Re: Using SolrCloud with RDBMS or without

2014-05-26 Thread Ali Nazemian
Dear Shawn,
Hi and thank you for you reply.
Could you please tell me about the performance and scalability of the
mentioned solutions? Suppose I have a SolrCloud with 4 different machine.
Would it scale linearly if I add another 4 machines to that? I mean when
the documents number increases from 10m to 100m documents.
Regards.


On Mon, May 26, 2014 at 8:30 PM, Shawn Heisey  wrote:

> On 5/26/2014 7:50 AM, Ali Nazemian wrote:
> > I was wondering which scenario (or the combination) would be better for
> my
> > application. From the aspect of performance, scalability and high
> > availability. Here is my application:
> >
> > Suppose I am going to have more than 10m documents and it grows every
> day.
> > (probably in 1 years it reaches to more than 100m docs.

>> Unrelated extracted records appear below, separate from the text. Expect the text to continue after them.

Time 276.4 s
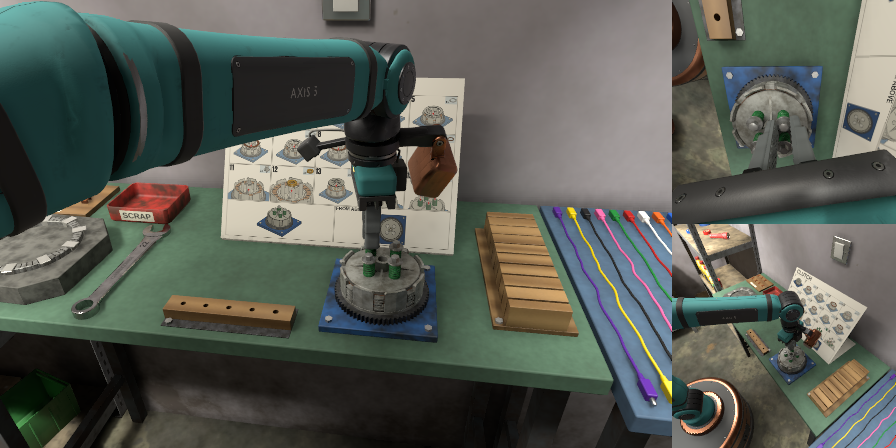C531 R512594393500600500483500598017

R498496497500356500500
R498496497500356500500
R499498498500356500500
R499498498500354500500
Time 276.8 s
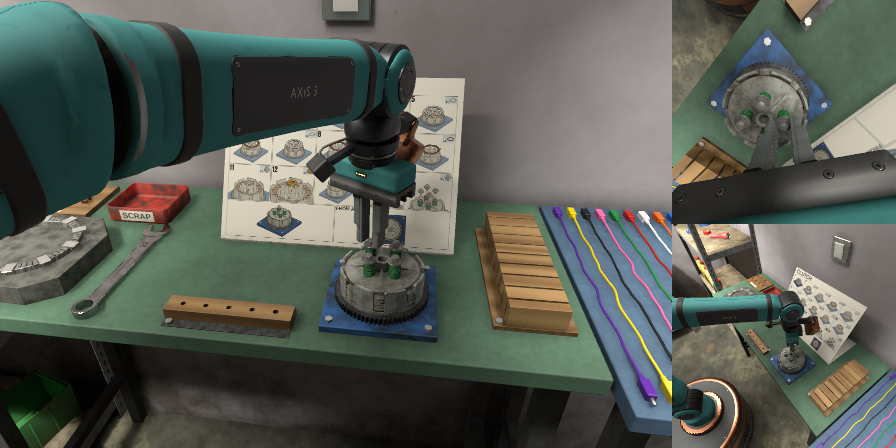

I want to use
> Solr
> > as tool for indexing these documents but the problem is I have some data
> > fields that could change frequently. (not too much but it could change)
>
> Choosing which database software to use to hold your data is a problem
> with many possible solutions.  Everyone will have a different answer for
> you.  Each solution has strengths and weaknesses, and in the end, only
> you can really know what your requirements are.
>
> > Scenarios:
> >
> > 1- Using SolrCloud as database for all data. (even the one that could be
> > changed)
>
> If you choose to use Solr as a NoSQL, I would strongly recommend that
> you have two Solr installs.  The first install would be purely for data
> storage and would have no indexed fields.  If you can get machines with
> enough RAM, it would also probably be preferable to use a single index
> (or SolrCloud with one shard) for that install.  The other install would
> be for searching.  Sharding would not be an issue on that index.  The
> reason that I make this recommendation is that when you use Solr for
> searching, you have to do a complete reindex if you change your search
> schema.  It's difficult to reindex if the search index is also your
> canonical data source.
>
> > 2- Using SolrCloud as database for static data and using RDBMS (such as
> > oracle) for storing dynamic fields.
>
> I don't think it would be a good idea to have two canonical data
> sources.  Pick one.  As already mentioned, Solr is better as a search
> technology, serving up pointers to data in another data source, than as
> a database.
>
> If you want to use RDBMS technology, why would you spend all that money
> on Oracle?  Just use one of the free databases.  Our really large Solr
> index comes from a database.  At one time that database was in Oracle.
> When my employer purchased the company with that database, we thought we
> were obtaining a full Oracle license.  It turns out we weren't.  It
> would have cost about half a million dollars to buy that license, so we
> switched to MySQL.
>
> Since making that move to MySQL, performance is actually *better*.  The
> source table for our data has 96 million rows right now, growing at a
> rate of a few million per year.  This is completely in line with your
> 100 million document requirement.  For the massive table that feeds
> Solr, we might switch to MongoDB, but that has not been decided yet.
>
> Later we switched from EasyAsk to Solr, a move that has *also* given us
> better performance.  Because both MySQL and Solr are free, we've
> achieved a substantial cost savings.
>
> > 3- Using The integration of SolrCloud and Hadoop (HDFS+MapReduce) for all
> > data.
>
> I have no experience with this technology, but I think that if you are
> thinking about a database on HDFS, you're probably actually talking
> about HBase, the Apache implementation of Google's BigTable.
>
> Thanks,
> Shawn
>
>


-- 
A.Nazemian


Re: Using SolrCloud with RDBMS or without

2014-05-26 Thread Shawn Heisey
On 5/26/2014 1:48 PM, Ali Nazemian wrote:
> Dear Shawn,
> Hi and thank you for you reply.
> Could you please tell me about the performance and scalability of the
> mentioned solutions? Suppose I have a SolrCloud with 4 different machine.
> Would it scale linearly if I add another 4 machines to that? I mean when
> the documents number increases from 10m to 100m documents.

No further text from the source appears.